An easy piece to write. Anybody could do it. And it would all be true. It’s all the easier because it lets us all off the hook. The talents that most of us have are unlikely to qualify us for lives of self-destructive excess. Clearly the lessons to be drawn from the life and early death of Amy Winehouse are for others. We’re OK. We’re in the clear.

Or are we? Let’s look at it from a different angle. Amy needed the gospel. She needed what the church of Jesus Christ has been entrusted with – the Word of Life. How would she have fared if she had walked into one of our congregations? Let’s leave aside the vocal quality of some of what passes for praise. What else would she have encountered? Would the reactions of a typical congregation have drawn her towards or driven her further from Christ?

We trust that what she heard from the pulpit would, over time, have offered a balanced presentation of the gospel, setting out the seriousness of sin against a holy God and the consequences that it inevitably brings, along with a warm, loving statement of the hope for sinners that is to be found only in Christ crucified and risen, accompanied by an urgent, heartfelt call to believe in Christ for salvation, the kind of passionate pleading with sinners that our Covenanter forefathers were not ashamed to make. And all this in the language of the twenty-first century. We trust that is what she would have heard. Perhaps a little honest self-evaluation would do us preachers no harm.

And what about the congregation? There’s a factor that can undo much that is said from the pulpit. Would Amy have found a fellowship of people who love the Lord, who love each other and who will love anyone who walks in the door? People who delight to worship God and who live out their faith (however imperfectly) in the realities of everyday existence, with its sorrows as well as its joys. People for whom God is real, whose lives are touched at every point by his Spirit. People who do not condone sin, but whose arms, literally and metaphorically, are open to accept sinners as people made in God’s image who may become new creatures in Christ. People who know they are forgiven sinners.

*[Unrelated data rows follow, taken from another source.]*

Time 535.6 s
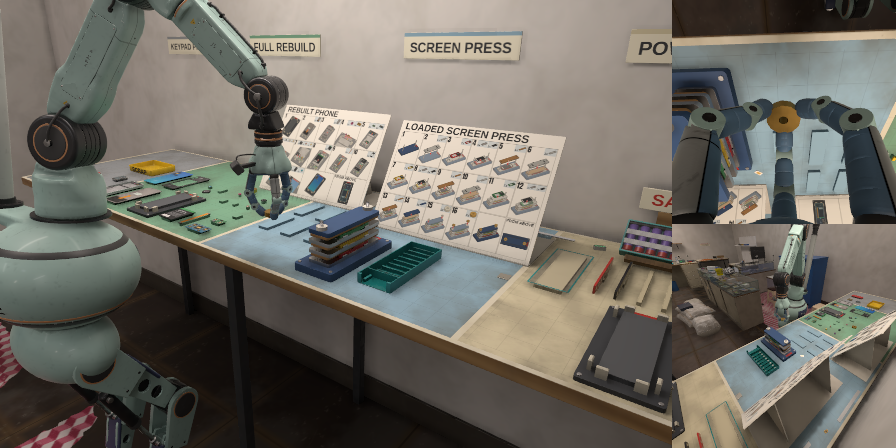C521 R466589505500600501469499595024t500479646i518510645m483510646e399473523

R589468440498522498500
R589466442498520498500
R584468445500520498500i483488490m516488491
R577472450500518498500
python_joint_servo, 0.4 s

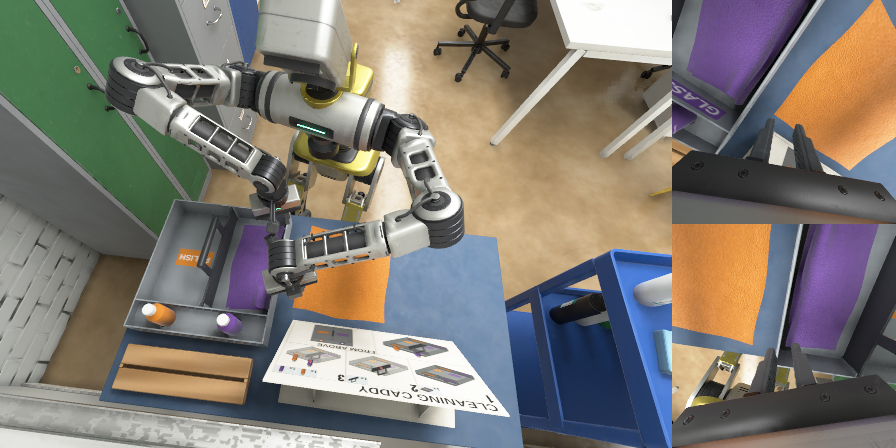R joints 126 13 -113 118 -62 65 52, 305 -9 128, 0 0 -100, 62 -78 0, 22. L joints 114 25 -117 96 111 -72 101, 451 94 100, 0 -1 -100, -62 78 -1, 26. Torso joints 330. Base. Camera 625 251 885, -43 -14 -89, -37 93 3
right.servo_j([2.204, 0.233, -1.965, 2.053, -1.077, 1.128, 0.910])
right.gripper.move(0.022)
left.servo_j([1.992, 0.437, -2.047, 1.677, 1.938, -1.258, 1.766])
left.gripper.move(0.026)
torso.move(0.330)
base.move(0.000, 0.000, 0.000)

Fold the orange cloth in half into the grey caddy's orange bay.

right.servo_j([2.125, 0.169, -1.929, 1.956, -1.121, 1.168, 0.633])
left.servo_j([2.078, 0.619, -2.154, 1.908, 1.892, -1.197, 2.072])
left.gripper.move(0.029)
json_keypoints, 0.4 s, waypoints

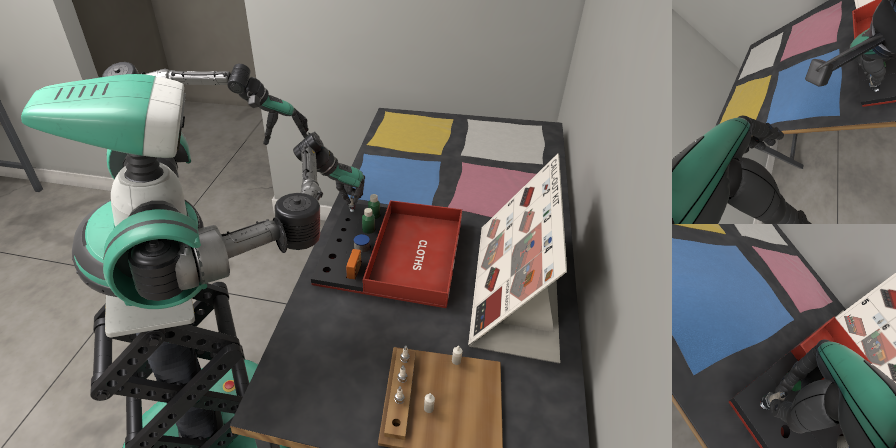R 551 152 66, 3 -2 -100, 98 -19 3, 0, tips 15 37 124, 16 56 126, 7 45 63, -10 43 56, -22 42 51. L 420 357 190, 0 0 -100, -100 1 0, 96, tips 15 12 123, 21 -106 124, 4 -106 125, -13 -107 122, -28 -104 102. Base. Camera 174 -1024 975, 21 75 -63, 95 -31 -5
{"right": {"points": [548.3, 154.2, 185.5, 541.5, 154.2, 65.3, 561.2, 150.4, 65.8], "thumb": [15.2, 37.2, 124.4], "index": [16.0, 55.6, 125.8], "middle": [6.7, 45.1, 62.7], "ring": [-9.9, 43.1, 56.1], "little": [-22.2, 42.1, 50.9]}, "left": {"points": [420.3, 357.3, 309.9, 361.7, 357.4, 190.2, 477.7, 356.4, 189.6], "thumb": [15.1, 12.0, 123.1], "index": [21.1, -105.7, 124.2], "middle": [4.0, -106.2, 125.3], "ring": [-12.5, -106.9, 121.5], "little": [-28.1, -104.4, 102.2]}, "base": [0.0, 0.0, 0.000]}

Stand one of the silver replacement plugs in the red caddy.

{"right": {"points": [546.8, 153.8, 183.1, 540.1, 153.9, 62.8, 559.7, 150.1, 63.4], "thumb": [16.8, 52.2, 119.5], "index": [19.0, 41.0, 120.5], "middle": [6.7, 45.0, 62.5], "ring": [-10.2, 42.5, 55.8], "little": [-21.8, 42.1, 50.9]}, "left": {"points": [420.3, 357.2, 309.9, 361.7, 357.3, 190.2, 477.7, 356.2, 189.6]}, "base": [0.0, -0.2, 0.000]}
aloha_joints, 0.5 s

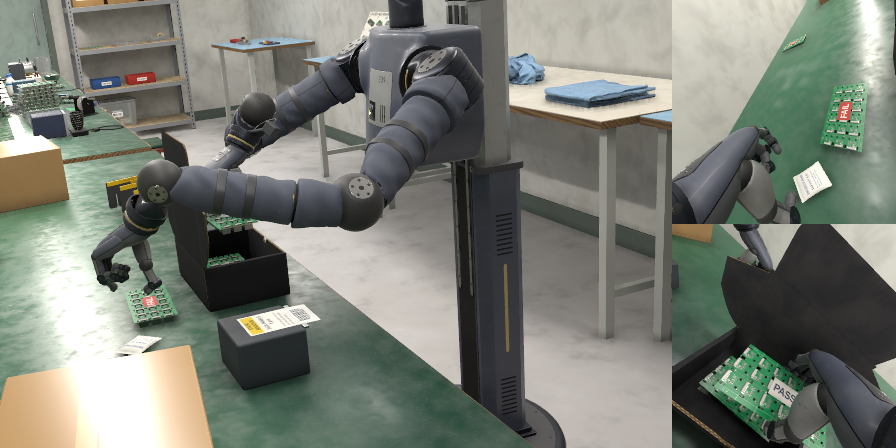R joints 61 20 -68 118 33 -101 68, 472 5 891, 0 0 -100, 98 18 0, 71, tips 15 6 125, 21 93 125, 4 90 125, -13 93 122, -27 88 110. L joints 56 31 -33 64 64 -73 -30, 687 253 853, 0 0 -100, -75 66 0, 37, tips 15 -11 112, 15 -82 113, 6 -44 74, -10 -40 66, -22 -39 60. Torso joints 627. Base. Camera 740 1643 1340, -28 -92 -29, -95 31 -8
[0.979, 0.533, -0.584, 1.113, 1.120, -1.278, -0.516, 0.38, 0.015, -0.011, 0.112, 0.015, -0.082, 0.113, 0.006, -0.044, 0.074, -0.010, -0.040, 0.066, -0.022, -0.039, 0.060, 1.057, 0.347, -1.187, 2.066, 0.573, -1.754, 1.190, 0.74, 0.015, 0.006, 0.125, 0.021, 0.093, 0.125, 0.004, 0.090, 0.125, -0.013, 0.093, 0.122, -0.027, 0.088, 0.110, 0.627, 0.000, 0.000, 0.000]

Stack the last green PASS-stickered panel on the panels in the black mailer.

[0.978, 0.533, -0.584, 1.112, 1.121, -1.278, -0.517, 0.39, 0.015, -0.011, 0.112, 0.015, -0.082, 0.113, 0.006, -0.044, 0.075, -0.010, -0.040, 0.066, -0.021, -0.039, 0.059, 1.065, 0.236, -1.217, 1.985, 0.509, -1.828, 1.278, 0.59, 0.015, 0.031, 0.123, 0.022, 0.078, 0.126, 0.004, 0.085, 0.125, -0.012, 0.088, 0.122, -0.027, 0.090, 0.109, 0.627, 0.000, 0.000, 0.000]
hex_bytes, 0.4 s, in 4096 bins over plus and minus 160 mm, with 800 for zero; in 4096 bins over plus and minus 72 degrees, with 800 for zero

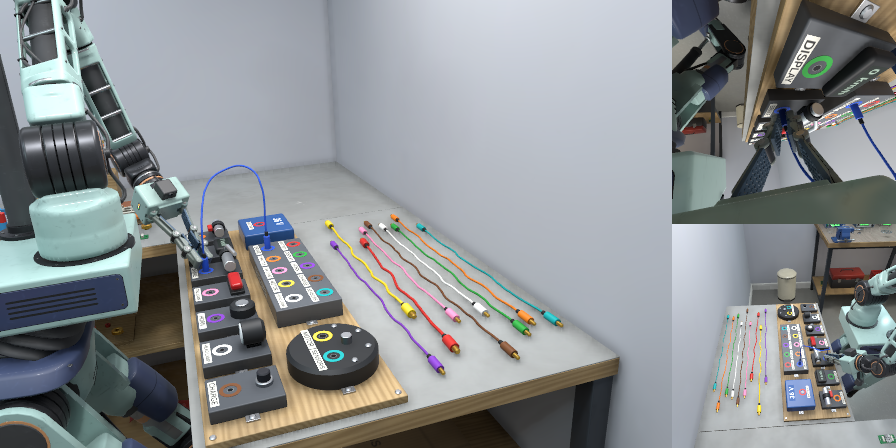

People who will extend the same welcome to sinners in sharp suits or designer dresses, redolent of the latest scents, and to sinners in second- (or third- or forth- ) hand clothes, who may struggle with English or who don’t smell the freshest.

We trust she would not have found people who drew aside in judgmental self-righteousness, wrapping their Pharisees’ robes tightly round themselves for fear of contamination. Surely that wouldn’t have happened among us, would it? Well – would it? For the truth is that a gospel not lived out by those who claim to believe it rings very hollow when presented from the safe elevation of a pulpit. Amy sang of ‘going back to black’. She didn’t cross the threshold of an RP church. May God grant that, if she had, she would have found joyful believers living in the light and longing to share it with her.